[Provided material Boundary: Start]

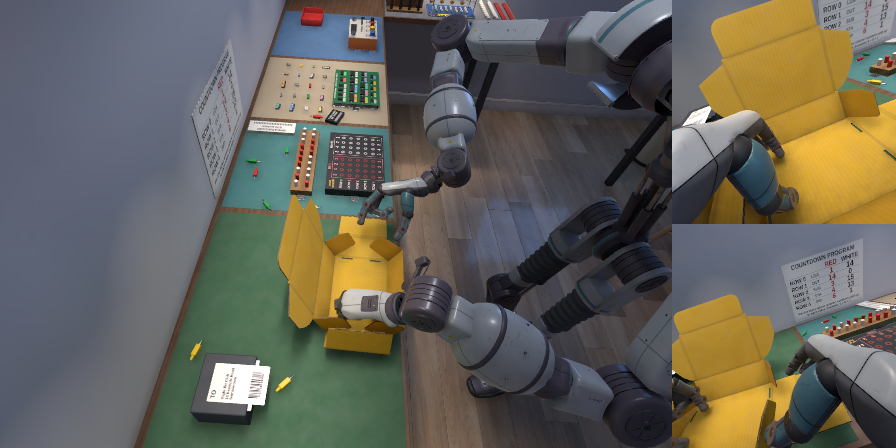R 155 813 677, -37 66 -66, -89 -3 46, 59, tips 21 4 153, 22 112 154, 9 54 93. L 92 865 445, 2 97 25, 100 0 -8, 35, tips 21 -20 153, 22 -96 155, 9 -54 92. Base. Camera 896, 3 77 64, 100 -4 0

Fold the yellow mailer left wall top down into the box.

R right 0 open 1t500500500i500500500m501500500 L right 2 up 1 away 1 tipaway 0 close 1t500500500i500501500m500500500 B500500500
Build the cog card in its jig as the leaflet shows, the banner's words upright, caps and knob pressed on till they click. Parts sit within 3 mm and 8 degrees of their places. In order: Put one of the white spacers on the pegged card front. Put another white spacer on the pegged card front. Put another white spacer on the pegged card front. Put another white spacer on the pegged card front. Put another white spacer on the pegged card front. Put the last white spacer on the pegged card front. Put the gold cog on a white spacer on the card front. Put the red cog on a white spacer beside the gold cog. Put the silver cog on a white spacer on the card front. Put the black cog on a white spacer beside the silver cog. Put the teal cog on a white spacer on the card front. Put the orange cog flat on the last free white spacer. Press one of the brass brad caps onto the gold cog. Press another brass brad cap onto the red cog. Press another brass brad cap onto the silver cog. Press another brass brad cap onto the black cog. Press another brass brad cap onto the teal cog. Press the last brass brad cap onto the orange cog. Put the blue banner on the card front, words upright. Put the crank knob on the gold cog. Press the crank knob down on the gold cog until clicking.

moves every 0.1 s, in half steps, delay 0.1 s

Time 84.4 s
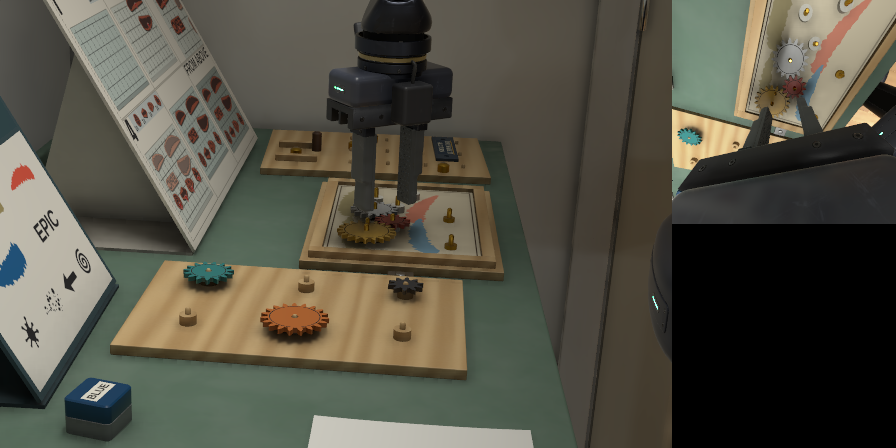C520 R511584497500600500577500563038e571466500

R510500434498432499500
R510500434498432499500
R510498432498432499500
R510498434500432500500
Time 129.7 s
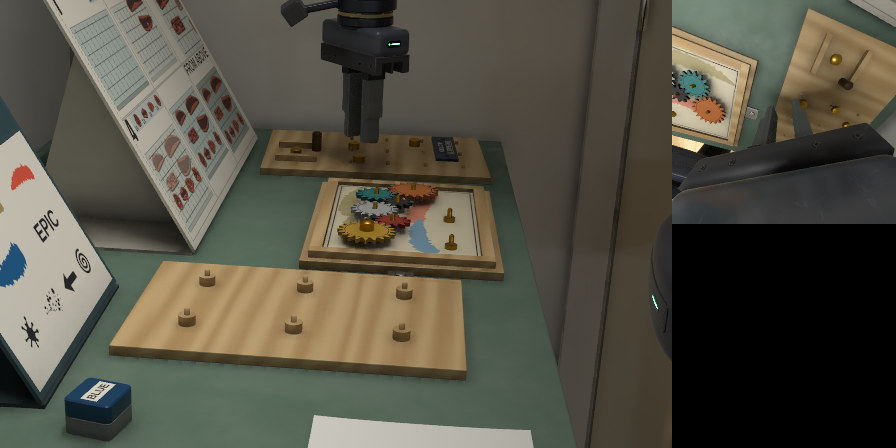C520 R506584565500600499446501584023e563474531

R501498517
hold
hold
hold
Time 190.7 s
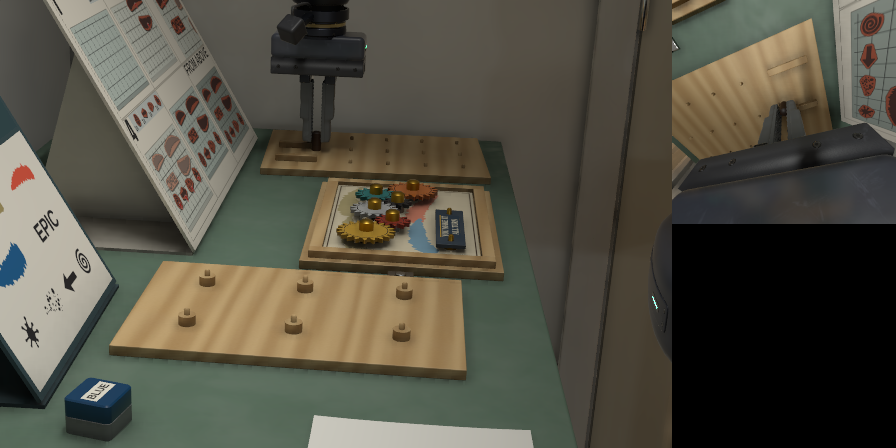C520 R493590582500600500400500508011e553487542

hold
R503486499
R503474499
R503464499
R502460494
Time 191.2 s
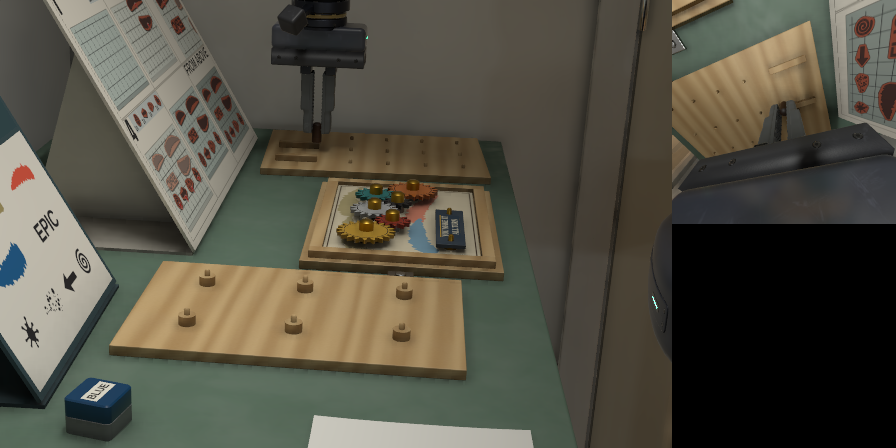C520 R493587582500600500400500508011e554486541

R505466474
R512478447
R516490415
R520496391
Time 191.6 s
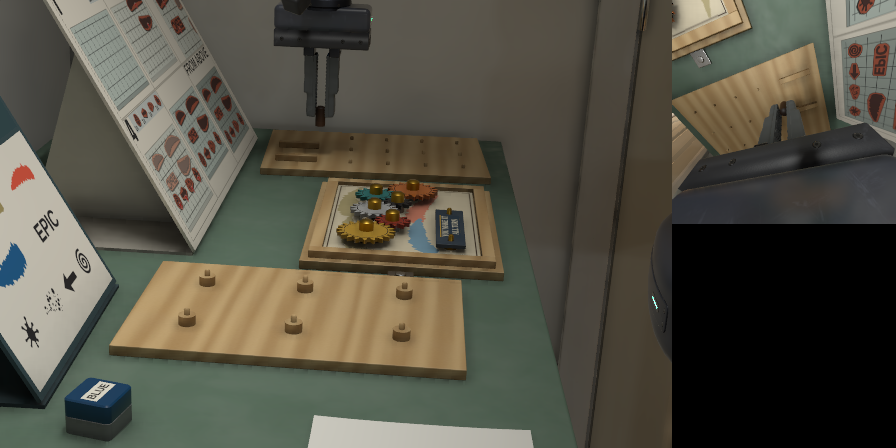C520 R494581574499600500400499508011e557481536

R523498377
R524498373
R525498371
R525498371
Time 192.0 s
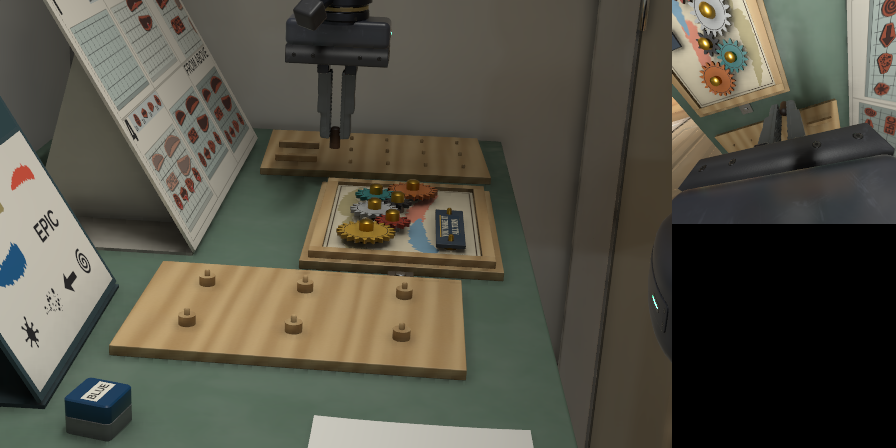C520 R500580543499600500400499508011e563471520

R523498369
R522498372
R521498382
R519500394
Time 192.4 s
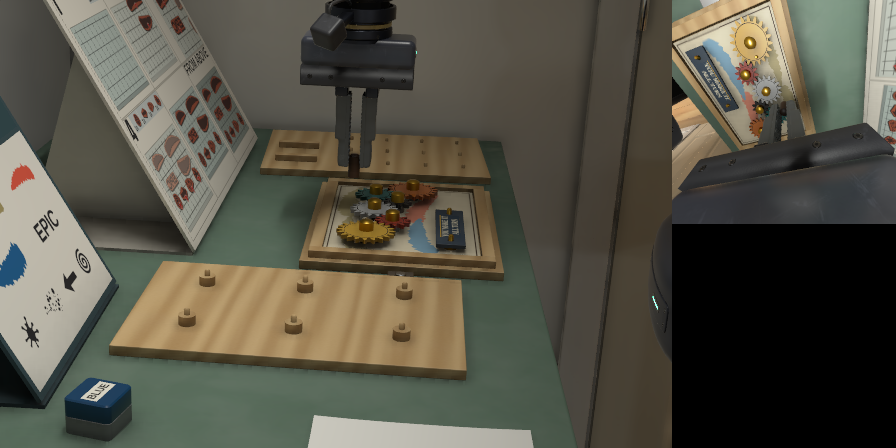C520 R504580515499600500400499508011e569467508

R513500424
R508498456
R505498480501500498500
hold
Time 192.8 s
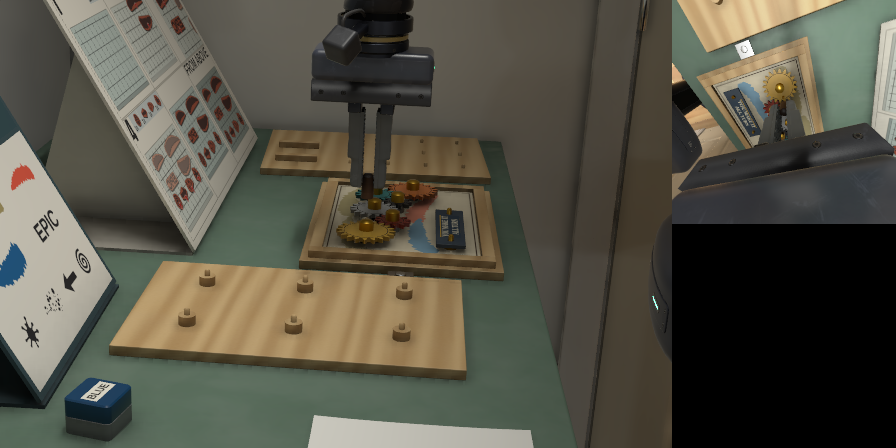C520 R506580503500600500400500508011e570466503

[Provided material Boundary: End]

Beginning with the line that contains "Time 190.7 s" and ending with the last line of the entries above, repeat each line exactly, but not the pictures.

Time 190.7 s
C520 R493590582500600500400500508011e553487542

hold
R503486499
R503474499
R503464499
R502460494
Time 191.2 s
C520 R493587582500600500400500508011e554486541

R505466474
R512478447
R516490415
R520496391
Time 191.6 s
C520 R494581574499600500400499508011e557481536

R523498377
R524498373
R525498371
R525498371
Time 192.0 s
C520 R500580543499600500400499508011e563471520

R523498369
R522498372
R521498382
R519500394
Time 192.4 s
C520 R504580515499600500400499508011e569467508

R513500424
R508498456
R505498480501500498500
hold
Time 192.8 s
C520 R506580503500600500400500508011e570466503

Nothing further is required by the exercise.